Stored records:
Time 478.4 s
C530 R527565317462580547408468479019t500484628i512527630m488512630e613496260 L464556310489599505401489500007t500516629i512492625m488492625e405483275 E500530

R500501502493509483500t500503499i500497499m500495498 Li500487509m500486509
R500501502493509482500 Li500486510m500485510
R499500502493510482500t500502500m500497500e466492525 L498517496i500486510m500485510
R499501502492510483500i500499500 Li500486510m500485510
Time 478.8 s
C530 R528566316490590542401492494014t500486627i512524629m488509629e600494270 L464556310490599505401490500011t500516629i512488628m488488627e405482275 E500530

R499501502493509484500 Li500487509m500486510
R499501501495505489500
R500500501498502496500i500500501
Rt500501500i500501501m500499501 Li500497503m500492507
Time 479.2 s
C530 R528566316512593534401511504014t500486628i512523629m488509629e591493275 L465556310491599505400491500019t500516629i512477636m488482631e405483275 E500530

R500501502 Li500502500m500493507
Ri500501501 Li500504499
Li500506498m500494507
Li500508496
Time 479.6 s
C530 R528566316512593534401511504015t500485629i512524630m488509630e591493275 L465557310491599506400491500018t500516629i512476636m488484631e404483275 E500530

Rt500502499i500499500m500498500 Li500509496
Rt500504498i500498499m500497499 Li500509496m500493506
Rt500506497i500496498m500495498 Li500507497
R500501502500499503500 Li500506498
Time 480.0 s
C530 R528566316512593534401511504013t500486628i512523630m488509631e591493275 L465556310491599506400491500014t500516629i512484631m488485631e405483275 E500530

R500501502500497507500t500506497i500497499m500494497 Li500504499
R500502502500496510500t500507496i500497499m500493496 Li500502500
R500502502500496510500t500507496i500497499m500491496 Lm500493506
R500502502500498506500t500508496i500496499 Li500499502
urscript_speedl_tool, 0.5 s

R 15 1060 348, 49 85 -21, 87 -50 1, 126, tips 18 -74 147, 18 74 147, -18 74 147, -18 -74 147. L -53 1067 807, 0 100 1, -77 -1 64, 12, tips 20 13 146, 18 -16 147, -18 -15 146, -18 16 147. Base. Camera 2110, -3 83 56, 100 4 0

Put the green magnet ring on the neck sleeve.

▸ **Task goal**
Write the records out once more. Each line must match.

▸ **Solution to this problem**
Time 478.4 s
C530 R527565317462580547408468479019t500484628i512527630m488512630e613496260 L464556310489599505401489500007t500516629i512492625m488492625e405483275 E500530

R500501502493509483500t500503499i500497499m500495498 Li500487509m500486509
R500501502493509482500 Li500486510m500485510
R499500502493510482500t500502500m500497500e466492525 L498517496i500486510m500485510
R499501502492510483500i500499500 Li500486510m500485510
Time 478.8 s
C530 R528566316490590542401492494014t500486627i512524629m488509629e600494270 L464556310490599505401490500011t500516629i512488628m488488627e405482275 E500530

R499501502493509484500 Li500487509m500486510
R499501501495505489500
R500500501498502496500i500500501
Rt500501500i500501501m500499501 Li500497503m500492507
Time 479.2 s
C530 R528566316512593534401511504014t500486628i512523629m488509629e591493275 L465556310491599505400491500019t500516629i512477636m488482631e405483275 E500530

R500501502 Li500502500m500493507
Ri500501501 Li500504499
Li500506498m500494507
Li500508496
Time 479.6 s
C530 R528566316512593534401511504015t500485629i512524630m488509630e591493275 L465557310491599506400491500018t500516629i512476636m488484631e404483275 E500530

Rt500502499i500499500m500498500 Li500509496
Rt500504498i500498499m500497499 Li500509496m500493506
Rt500506497i500496498m500495498 Li500507497
R500501502500499503500 Li500506498
Time 480.0 s
C530 R528566316512593534401511504013t500486628i512523630m488509631e591493275 L465556310491599506400491500014t500516629i512484631m488485631e405483275 E500530

R500501502500497507500t500506497i500497499m500494497 Li500504499
R500502502500496510500t500507496i500497499m500493496 Li500502500
R500502502500496510500t500507496i500497499m500491496 Lm500493506
R500502502500498506500t500508496i500496499 Li500499502
urscript_speedl_tool, 0.5 s

R 15 1060 348, 49 85 -21, 87 -50 1, 126, tips 18 -74 147, 18 74 147, -18 74 147, -18 -74 147. L -53 1067 807, 0 100 1, -77 -1 64, 12, tips 20 13 146, 18 -16 147, -18 -15 146, -18 16 147. Base. Camera 2110, -3 83 56, 100 4 0

Put the green magnet ring on the neck sleeve.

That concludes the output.